There's the coat over
there on the bank, with the great slash in it."
"But wait a minute," said the detective, Prince, quietly. "In that
case there seems to be something of a mystery. A murderer might
somehow have managed to throw the statue down on him, as he seems to
have done. But I bet he couldn't easily have lifted it up again.
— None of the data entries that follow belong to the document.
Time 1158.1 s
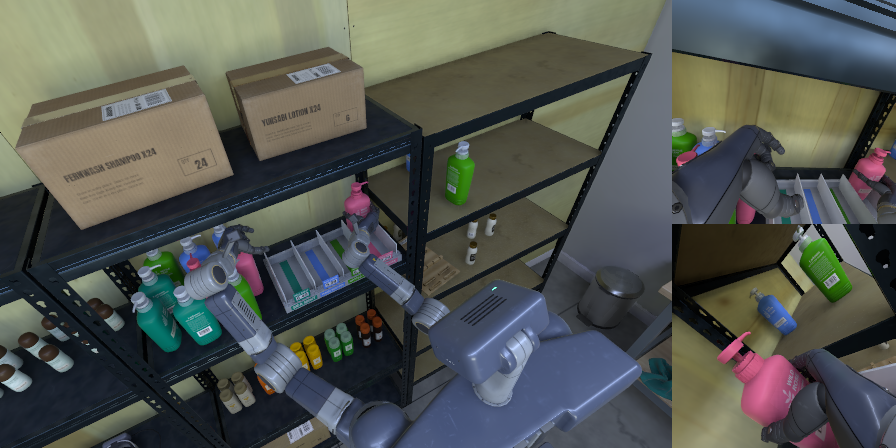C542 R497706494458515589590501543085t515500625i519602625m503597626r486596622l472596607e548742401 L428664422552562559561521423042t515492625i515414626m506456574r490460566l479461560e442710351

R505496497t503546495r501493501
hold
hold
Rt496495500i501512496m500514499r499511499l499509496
I've tried; and I'm sure it would want three men at least. Yet we
must suppose, on that theory, that the murderer first knocked him
down as he walked past, using the statue as a stone club, then
lifted it up again, took him out and deprived him of his coat, then
put him back again in the posture of death and neatly replaced the
statue. I tell you it's physically impossible. And how else could he
have unclothed a man covered with that stone monument? It's worse
than the conjurer's trick, when a man shuffles a coat off with his
wrists tied."
"Could he have thrown down the statue after he'd stripped the
corpse?" asked March.
"And why?" asked Prince, sharply. "If he'd killed his man and got
his papers, he'd be away like the wind. He wouldn't potter about in
a garden excavating the pedestals of statues. Besides--Hullo, who's
that up there?"
High on the ridge above them, drawn in dark thin lines against the
sky, was a figure looking so long and lean as to be almost spidery.